A sky diver of mass 80.0 kg (including parachute) jumps off a plane and begins her descent.
Throughout this problem use 9.80 m/s^2 for the magnitude of the acceleration due to gravity.
For an object falling through air at a high speed , the drag force acting on it due to air resistance can be expressed as
F = Kv^2
where the coefficient K depends on the shape and size of the falling object and on the density of air. For a human body, the numerical value for K is about 0.250 kg/m.
Using this value for K, what is the terminal speed v-terminal of the sky diver?
Express you answer in meters per second.
B) When the parachute is fully open, the effective drag coefficient of the sky diver plus parachute increases to 60.0 kg/m. What is the drag force F(drag) acting on the sky diver immediately after she has opened the parachute?
C) What is the terminal speed v(terminal) of the sky diver when the parachute is opened?
Express your answer in meters per second.

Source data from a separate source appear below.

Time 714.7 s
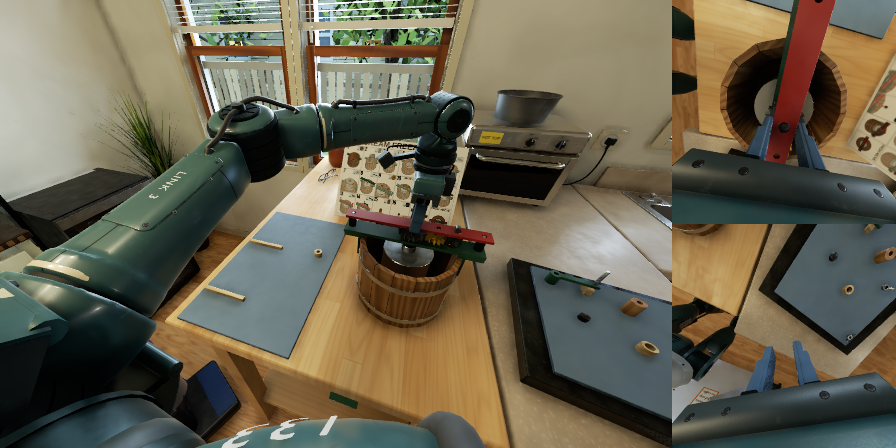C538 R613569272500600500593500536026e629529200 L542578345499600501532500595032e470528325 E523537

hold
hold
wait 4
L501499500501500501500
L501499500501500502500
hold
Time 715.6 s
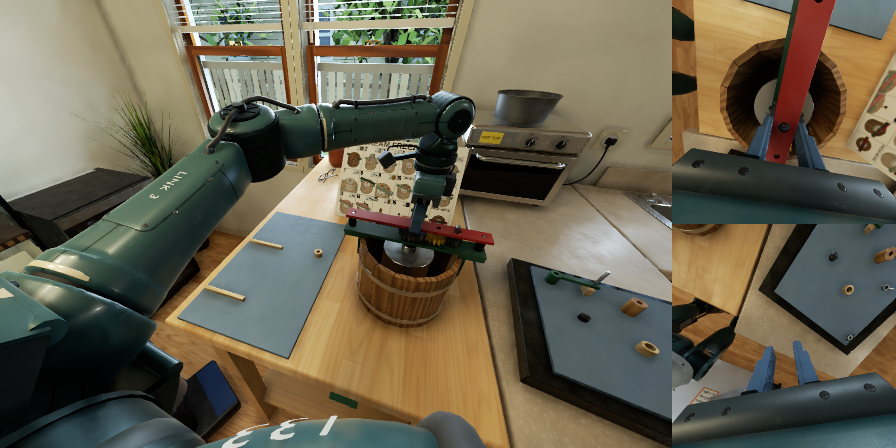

2007-10-12 03:29:44 · 1 answers · asked by Nick S 1 in Science & Mathematics ➔ Physics
The terminal velocity is the velocity when the falling object stops accelerating (i.e. the velocity stops changing)
F = MA so A = F/M
If the object's velocity isn't changing, the acceleration A = 0 so the net force F also has to be 0.

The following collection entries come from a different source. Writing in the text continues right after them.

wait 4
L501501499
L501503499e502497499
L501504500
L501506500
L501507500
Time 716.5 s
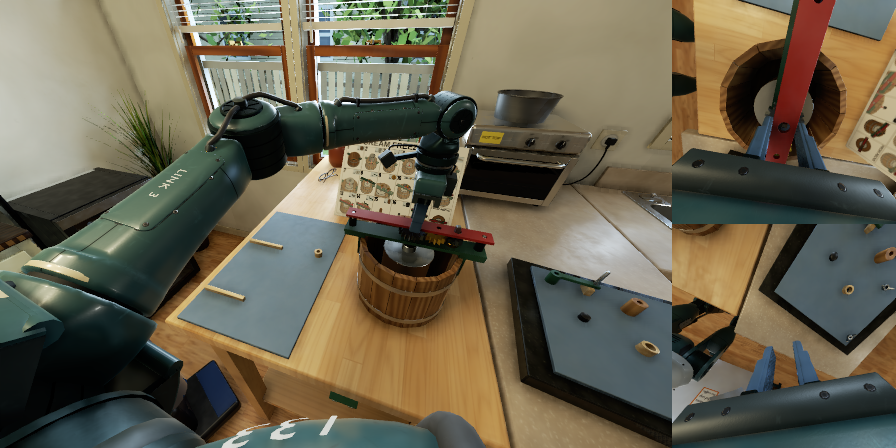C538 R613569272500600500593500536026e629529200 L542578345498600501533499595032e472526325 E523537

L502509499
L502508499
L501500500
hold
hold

The net force downward F = W - D
where W is the weight (i.e. the force due to gravity), and
D is the drag force. F = 0 when D = W
We know the mass of the sky diver and so can compute W, the force due to gravity.
Since we know K, we can compute the V^2 that makes D = W, and hence V, the desired terminal velocity.
With that V and the new K (the drag coefficient for the open parachute), we can compute the new drag force.
Eventually, the parachute will slow the diver to a new, slower terminal velocity, but we still have the new K so we can compute it.
2007-10-12 19:10:48 · answer #1 · answered by simplicitus 7 · 0⤊ 2⤋